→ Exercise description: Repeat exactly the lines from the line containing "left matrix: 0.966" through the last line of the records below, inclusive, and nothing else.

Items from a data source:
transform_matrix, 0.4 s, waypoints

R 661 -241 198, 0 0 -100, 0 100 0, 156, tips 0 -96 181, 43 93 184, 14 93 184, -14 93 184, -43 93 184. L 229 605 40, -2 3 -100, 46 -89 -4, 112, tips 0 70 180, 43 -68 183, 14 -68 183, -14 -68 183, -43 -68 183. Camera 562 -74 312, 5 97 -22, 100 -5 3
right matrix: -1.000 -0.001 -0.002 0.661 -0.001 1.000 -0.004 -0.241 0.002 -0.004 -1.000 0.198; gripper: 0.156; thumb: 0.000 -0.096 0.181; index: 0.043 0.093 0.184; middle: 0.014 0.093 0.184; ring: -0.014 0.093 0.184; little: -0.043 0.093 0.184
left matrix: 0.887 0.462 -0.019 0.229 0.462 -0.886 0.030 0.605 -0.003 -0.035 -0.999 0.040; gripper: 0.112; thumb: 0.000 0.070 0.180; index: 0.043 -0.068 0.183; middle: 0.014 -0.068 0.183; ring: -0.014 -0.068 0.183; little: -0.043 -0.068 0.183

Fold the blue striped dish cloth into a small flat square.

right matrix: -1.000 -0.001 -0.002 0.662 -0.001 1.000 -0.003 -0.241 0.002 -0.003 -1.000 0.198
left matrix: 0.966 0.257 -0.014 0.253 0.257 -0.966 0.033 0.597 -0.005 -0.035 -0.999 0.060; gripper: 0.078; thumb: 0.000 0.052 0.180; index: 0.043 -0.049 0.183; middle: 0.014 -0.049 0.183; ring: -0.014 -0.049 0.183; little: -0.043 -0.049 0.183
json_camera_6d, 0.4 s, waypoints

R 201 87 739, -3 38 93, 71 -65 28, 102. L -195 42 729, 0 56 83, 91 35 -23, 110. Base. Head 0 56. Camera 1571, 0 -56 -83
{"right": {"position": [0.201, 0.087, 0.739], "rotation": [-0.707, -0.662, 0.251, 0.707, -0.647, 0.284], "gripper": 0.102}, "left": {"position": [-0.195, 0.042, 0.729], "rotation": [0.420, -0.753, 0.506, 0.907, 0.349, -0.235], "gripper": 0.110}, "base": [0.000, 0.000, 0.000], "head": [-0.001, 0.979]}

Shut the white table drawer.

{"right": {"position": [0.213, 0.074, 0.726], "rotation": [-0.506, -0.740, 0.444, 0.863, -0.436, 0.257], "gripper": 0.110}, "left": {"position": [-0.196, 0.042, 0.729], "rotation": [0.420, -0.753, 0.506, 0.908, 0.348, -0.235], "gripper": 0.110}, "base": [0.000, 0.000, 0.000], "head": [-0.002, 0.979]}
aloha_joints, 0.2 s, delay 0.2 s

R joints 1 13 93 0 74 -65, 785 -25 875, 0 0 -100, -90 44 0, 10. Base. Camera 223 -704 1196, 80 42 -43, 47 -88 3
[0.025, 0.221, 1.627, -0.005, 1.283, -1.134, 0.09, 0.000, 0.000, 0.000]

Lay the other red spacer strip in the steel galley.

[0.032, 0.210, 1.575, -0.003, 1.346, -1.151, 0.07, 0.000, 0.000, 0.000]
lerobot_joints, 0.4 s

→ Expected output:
left matrix: 0.966 0.257 -0.014 0.253 0.257 -0.966 0.033 0.597 -0.005 -0.035 -0.999 0.060; gripper: 0.078; thumb: 0.000 0.052 0.180; index: 0.043 -0.049 0.183; middle: 0.014 -0.049 0.183; ring: -0.014 -0.049 0.183; little: -0.043 -0.049 0.183
json_camera_6d, 0.4 s, waypoints

R 201 87 739, -3 38 93, 71 -65 28, 102. L -195 42 729, 0 56 83, 91 35 -23, 110. Base. Head 0 56. Camera 1571, 0 -56 -83
{"right": {"position": [0.201, 0.087, 0.739], "rotation": [-0.707, -0.662, 0.251, 0.707, -0.647, 0.284], "gripper": 0.102}, "left": {"position": [-0.195, 0.042, 0.729], "rotation": [0.420, -0.753, 0.506, 0.907, 0.349, -0.235], "gripper": 0.110}, "base": [0.000, 0.000, 0.000], "head": [-0.001, 0.979]}

Shut the white table drawer.

{"right": {"position": [0.213, 0.074, 0.726], "rotation": [-0.506, -0.740, 0.444, 0.863, -0.436, 0.257], "gripper": 0.110}, "left": {"position": [-0.196, 0.042, 0.729], "rotation": [0.420, -0.753, 0.506, 0.908, 0.348, -0.235], "gripper": 0.110}, "base": [0.000, 0.000, 0.000], "head": [-0.002, 0.979]}
aloha_joints, 0.2 s, delay 0.2 s

R joints 1 13 93 0 74 -65, 785 -25 875, 0 0 -100, -90 44 0, 10. Base. Camera 223 -704 1196, 80 42 -43, 47 -88 3
[0.025, 0.221, 1.627, -0.005, 1.283, -1.134, 0.09, 0.000, 0.000, 0.000]

Lay the other red spacer strip in the steel galley.

[0.032, 0.210, 1.575, -0.003, 1.346, -1.151, 0.07, 0.000, 0.000, 0.000]
lerobot_joints, 0.4 s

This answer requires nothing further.